One night she descended to the dining room in a black evening gown so daringly lacking in back, and yet, withal, so slimly perfect an elegant thing, that an actual breathlessness hung over the hall, the clatter of dishes pausing.

There was a gold bird of paradise dipped down her hair over one shoulder, trailing its smoothness like fingers of lace. She defied with it as she walked.

"Take it from me," said Kitty, who felt fat in lavender that night, "she's going it one too strong."

Another evening she descended, always last, in a cloth of silver with a tiny, an absurd, an impeccably tight silver turban dipped down over one eye, and absolutely devoid of jewels except the pear-shaped diamond on her left forefinger.

They were a noisy, a spending, a cosmopolitan crowd of too-well-fed men and too-well-groomed women, ignored by the veranda groups of wives and mothers, openly dazzling and arousing a tremendous curiosity in the younger set, and quite obviously sought after by their own kind.
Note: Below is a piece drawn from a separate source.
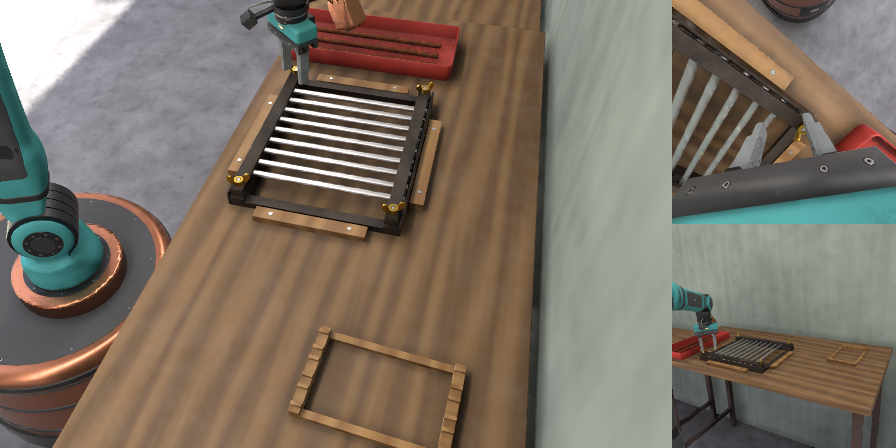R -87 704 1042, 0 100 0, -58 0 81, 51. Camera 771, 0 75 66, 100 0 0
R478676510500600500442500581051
But Hester's world, too, is all run through with sharply defined social schisms.

"I wish that Irwin woman wouldn't always hang round our crowd," she said, one morning, as she and Kitty lay side by side in the cooling room after their baths, massages, manicures, and shampoos. "I don't want to be seen running with her."

"Did you see the square emerald she wore last night?"

"Fake. I know the clerk at the Synthetic Jewelry Company had it made up for her. She's cheap, I tell you. Promiscuous. Who ever heard of anybody standing back of her? She knocks around. She sells her old clothes to Tessie, my manicurist. I've got a line on her. She's cheap."

Kitty, who lay with her face under a white mud of cold cream and her little mouth merely a hole, turned on her elbow.